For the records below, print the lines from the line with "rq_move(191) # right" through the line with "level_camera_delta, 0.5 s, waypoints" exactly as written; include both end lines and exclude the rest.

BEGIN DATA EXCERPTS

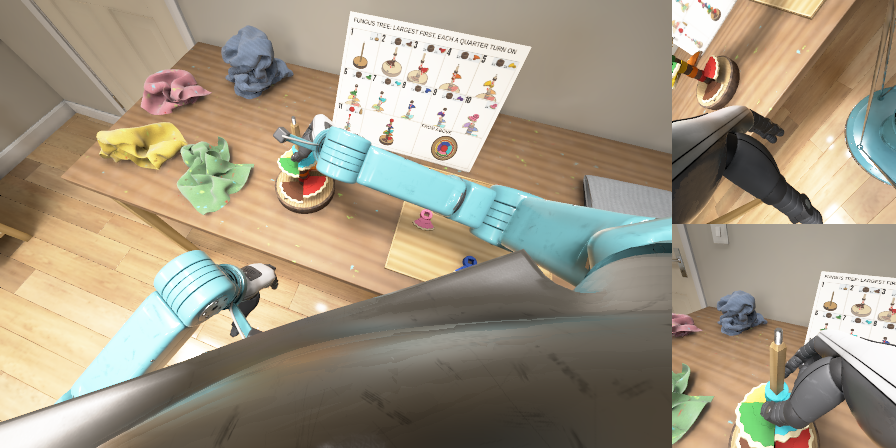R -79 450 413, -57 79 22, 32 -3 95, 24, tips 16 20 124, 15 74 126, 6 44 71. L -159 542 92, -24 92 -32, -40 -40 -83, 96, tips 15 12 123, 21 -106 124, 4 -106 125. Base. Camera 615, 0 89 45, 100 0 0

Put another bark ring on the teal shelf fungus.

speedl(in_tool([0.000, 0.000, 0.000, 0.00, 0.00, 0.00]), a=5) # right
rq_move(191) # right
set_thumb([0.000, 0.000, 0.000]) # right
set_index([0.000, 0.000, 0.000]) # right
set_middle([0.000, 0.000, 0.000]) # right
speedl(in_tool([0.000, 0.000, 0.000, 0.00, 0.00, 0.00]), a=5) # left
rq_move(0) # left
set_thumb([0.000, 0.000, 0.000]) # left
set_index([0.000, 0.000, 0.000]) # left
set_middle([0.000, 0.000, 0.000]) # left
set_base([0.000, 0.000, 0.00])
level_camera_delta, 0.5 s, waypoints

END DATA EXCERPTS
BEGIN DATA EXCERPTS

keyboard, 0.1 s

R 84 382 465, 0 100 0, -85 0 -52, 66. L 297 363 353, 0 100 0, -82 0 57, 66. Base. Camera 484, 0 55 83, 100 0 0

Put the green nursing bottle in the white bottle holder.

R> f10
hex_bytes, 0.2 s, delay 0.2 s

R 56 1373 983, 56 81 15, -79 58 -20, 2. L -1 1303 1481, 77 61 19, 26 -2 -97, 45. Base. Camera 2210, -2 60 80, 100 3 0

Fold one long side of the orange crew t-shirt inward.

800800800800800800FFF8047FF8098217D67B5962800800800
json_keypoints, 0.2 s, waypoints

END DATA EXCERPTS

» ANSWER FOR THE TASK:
rq_move(191) # right
set_thumb([0.000, 0.000, 0.000]) # right
set_index([0.000, 0.000, 0.000]) # right
set_middle([0.000, 0.000, 0.000]) # right
speedl(in_tool([0.000, 0.000, 0.000, 0.00, 0.00, 0.00]), a=5) # left
rq_move(0) # left
set_thumb([0.000, 0.000, 0.000]) # left
set_index([0.000, 0.000, 0.000]) # left
set_middle([0.000, 0.000, 0.000]) # left
set_base([0.000, 0.000, 0.00])
level_camera_delta, 0.5 s, waypoints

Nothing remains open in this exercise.